Options When You Donate a Car for Tax Deduction Purposes
It’s hard to read the paper or listen to radio and not hear ads for charitable vehicle donation. But regardless of their claims, it takes some effort on your part to donate a car for tax deduction purposes and to benefit everyone involved also. Benefiting everyone is what is supposed to happen, but in practice, agents that handle car donations for charity (and buy those money making ads) can come out far better than everyone else in a vehicle donation transaction.
Getting your charity of choice the best deal when you donate a car for tax deduction purposes will also increase the amount you’re able to subtract from your own income when figuring your federal taxes. It is to your advantage to find a charity that can use your vehicle directly, rather than selling it off. Even if they donate it to an individual or family in need, you are allowed to deduct the fair market value of your car, which is the price they would have paid if you’d sold it to them directly.

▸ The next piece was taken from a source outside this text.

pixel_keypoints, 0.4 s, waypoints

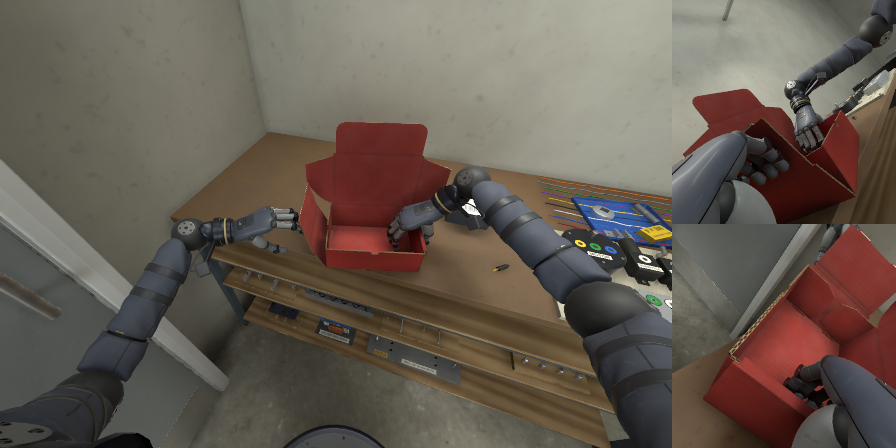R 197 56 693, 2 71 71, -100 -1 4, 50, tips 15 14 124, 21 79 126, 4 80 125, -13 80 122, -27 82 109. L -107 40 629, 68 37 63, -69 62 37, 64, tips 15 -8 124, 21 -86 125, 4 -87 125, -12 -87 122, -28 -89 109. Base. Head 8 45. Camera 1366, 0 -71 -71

There was a loophole in the 1990’s and early 2000s that caused third-party, for-profit agents to skim as much as 70% from each vehicle transaction at auction, when vehicles were turned over for auction by charities. The reliance upon wholesale auctions was further complicated by the for-profit reliance of such companies upon economies of scale. Without volunteer labor at charities, it cost too much to take time finding a retail sale. So, a vast majority of cars donated for a tax deduction benefit were sent to the wholesale auction market.
This practice was noticed by the US General Accounting Office (GAO). This meant that there was a large discrepancy between the amounts claimed as “fair market value.” Nearly $700 million in discrepancies were noted in 2000, for instance. Since 2005, for those who’ve donate cars, tax deductions have been seriously limited and include additional filing requirements.
The fair market value continues to be the price at which you can expect to sell your car in a person-to-person transaction and without any pressure to complete the transaction on either end. Such a retail sale may be an order of magnitude higher than what would be paid at wholesale auction. In the case of a donated car, tax deductions may not even be worthwhile unless the return on your donation is increased by considering its ultimate fate.
You don’t want to see your $4,000 sedan that you have spent so much time using be sold for $50 at auction, tossed on the back of a truck and shipped to a far-off state for dismantling. Wouldn’t you prefer your car continued to live on with someone else? It’s hard to get rid of a car, but at least when you donate a car, tax deductions and the intangible good feeling of donating to someone less fortunate can ease your car-guilt.
Aside from being environmentally unfriendly when long haul transport is considered, there is the matter of a very small sale price. According to the new guidelines, when you donate a car, the tax deduction is limited to the amount it is sold for, if the car is sold during the first two years after you donate it to the charity. After you decide to donate a car, tax deduction considerations behoove you to do a little calling around and find a local non-profit organization that can actually use your car as part of it’s IRS-approved, charitable mission.
You will find that very few charities conduct their own car sales. However, educational operations often sell a well-refurbished vehicle at charity auctions. Such sales often command a price even higher than fair-market value, though you are limited by the extent of your donation rather than what they did to fix it up. Donated cars for tax deduction benefits are certainly not the most lucrative beak on one’s tax burden (credits are usually worth about 3 times as much), but they can be very useful. Get the most out of your vehicle donation and help some needy people as well.